I would submit because of fool hearty policy, with ideological driven abandon for real world realities we have caused much of the calamity on the world stage. We are having a negative impact on food supply, and energy security, while filling the coffers of our competition, and potential aggressors on the world stage. We as Canada are not energy self-sufficient, the provinces in the east are literally purchasing oil from socialist countries, countries with brutal human rights records, with little to no environmental regulations, rather than embracing our energy from Alberta and Saskatchewan. We go so far as a country with farmland enviable in the world, but we are not fully self-sufficient when it comes to the supply of the fertilizers that we use to produce our own crops. We import finished foodstuffs, there are not enough made in Alberta or Canada products on our own shelves to feed ourselves.
Our largest trading partner immediately on our southern border is going to be facing similar challenges, and we are jointly seeing the cost of energy, services, and food costs rising. They are searching the global markets to secure their supply, and we need to be able to let them know just look to us, look to the north, Alberta is the answer! We need to break through the rhetoric that our own countrymen have created, to shun our sectors, to tax them out of the country, who have put in tanker bans, whom have done everything to stop energy pipelines from making our country self-sufficient, and supplying our closest allies.
This is the hard truth, because of all hard left extreme green policies have been made from a place of security, from a place of wealth, and a place of safety. The truth is the rest of the world is not in that enviable place, and they will fill the void.

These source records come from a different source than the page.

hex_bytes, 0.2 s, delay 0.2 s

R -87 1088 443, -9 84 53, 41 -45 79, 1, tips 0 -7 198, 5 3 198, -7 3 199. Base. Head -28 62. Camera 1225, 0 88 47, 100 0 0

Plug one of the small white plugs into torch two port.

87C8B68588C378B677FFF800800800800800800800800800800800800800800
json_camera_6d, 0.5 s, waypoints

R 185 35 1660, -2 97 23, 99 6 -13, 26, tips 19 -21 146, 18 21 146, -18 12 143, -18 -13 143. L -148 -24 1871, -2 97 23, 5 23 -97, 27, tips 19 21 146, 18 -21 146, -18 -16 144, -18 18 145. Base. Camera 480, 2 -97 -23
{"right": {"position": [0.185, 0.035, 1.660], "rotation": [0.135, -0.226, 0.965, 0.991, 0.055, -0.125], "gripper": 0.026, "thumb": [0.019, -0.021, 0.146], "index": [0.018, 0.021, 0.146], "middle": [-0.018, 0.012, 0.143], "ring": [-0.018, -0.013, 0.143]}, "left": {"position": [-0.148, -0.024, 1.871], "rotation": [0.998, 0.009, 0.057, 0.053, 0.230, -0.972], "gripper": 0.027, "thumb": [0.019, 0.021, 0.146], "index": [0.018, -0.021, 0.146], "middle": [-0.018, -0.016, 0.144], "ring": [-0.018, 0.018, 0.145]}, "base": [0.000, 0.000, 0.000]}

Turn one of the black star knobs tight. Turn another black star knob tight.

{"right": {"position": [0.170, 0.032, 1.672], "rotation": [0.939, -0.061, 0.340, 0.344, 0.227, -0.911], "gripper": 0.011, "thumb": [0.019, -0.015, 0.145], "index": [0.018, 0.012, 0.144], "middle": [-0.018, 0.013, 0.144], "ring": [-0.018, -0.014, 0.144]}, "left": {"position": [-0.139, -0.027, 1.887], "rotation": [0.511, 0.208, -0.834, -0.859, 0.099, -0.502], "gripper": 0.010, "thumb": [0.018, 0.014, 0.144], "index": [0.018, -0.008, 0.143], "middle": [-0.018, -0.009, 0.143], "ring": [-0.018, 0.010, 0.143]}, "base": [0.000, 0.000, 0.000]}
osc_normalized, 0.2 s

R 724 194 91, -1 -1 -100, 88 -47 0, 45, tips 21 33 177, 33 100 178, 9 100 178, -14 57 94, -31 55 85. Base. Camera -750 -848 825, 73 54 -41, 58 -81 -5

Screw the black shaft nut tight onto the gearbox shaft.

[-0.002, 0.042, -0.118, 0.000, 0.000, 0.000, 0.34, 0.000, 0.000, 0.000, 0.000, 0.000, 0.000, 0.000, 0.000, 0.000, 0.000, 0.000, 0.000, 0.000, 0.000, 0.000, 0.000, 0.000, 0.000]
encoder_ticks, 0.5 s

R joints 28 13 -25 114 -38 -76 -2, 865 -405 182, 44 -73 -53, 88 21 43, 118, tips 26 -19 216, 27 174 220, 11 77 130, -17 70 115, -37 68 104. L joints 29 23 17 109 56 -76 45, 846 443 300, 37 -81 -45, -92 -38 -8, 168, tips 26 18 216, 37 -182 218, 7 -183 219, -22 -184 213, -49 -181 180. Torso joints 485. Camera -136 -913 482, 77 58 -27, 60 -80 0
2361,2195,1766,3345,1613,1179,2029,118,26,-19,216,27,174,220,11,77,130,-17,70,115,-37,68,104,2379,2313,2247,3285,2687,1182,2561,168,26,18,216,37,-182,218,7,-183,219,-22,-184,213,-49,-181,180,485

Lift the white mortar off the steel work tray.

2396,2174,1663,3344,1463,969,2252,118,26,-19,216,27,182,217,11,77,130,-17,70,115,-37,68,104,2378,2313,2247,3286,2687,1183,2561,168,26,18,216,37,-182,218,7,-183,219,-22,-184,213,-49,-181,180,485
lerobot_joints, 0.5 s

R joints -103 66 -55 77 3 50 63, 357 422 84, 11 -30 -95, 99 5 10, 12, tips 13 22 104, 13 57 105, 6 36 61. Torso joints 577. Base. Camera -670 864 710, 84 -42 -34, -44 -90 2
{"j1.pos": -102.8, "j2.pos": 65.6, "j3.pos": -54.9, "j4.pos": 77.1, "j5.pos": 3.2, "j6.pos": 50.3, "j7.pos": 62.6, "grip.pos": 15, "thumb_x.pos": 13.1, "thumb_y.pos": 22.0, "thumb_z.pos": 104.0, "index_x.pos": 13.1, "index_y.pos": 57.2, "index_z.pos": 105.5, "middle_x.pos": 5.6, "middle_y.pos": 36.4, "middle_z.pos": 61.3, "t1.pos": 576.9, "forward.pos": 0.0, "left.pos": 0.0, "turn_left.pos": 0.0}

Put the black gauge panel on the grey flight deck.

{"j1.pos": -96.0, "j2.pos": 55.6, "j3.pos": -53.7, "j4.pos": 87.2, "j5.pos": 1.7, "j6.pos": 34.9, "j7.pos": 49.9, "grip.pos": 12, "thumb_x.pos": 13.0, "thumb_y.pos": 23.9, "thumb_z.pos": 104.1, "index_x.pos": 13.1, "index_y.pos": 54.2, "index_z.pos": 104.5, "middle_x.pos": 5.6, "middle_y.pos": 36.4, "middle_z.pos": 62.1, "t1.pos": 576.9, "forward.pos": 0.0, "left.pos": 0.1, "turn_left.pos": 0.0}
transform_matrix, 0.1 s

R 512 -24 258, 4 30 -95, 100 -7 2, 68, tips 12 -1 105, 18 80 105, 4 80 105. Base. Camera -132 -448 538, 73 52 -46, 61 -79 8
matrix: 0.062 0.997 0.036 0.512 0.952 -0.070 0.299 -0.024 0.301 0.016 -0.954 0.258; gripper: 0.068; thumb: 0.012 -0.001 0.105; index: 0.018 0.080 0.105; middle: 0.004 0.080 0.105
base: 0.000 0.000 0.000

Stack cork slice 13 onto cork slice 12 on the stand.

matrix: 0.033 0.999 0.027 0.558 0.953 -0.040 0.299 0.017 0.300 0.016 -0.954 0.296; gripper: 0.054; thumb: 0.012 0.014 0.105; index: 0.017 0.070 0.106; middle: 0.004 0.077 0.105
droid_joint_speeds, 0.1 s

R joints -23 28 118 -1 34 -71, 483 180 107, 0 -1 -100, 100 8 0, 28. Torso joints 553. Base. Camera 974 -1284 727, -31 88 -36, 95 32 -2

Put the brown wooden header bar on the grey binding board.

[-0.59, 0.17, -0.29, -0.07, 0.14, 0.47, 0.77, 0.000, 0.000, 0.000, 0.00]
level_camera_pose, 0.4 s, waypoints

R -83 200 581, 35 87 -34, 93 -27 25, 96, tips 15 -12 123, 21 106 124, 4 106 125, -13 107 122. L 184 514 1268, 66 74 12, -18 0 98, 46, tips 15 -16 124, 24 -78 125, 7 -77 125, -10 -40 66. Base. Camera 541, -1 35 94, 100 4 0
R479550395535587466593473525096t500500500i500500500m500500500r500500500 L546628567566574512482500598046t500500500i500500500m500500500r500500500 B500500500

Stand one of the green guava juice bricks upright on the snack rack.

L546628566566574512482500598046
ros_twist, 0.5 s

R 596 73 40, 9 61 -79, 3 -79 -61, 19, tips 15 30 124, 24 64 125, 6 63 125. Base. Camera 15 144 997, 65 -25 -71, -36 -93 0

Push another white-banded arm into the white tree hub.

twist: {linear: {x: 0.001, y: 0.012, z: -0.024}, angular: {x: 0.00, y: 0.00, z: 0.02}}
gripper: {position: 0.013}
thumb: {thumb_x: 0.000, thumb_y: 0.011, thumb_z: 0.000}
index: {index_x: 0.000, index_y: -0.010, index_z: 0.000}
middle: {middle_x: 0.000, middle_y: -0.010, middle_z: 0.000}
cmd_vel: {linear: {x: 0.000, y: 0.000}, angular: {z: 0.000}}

Many nations are still in energy poverty, many have no choices other than to buy energy from the same countries that they may indeed have to fight. Russia literally has over 40 percent of their economy based on their energy sector exports, including fertilizer, and other petrochemical industries.
We are going to have to face facts, and I hope that people will do that before we are experiencing a food shortage firsthand. If you have any doubts about how real it can get, how real it was only a couple of decades ago in Eastern Europe, just talk to some of your friends and neighbors who moved here. They are the ones raising the alarms, bringing back the hard truths, of feeding the wolf that will one day be hunting you.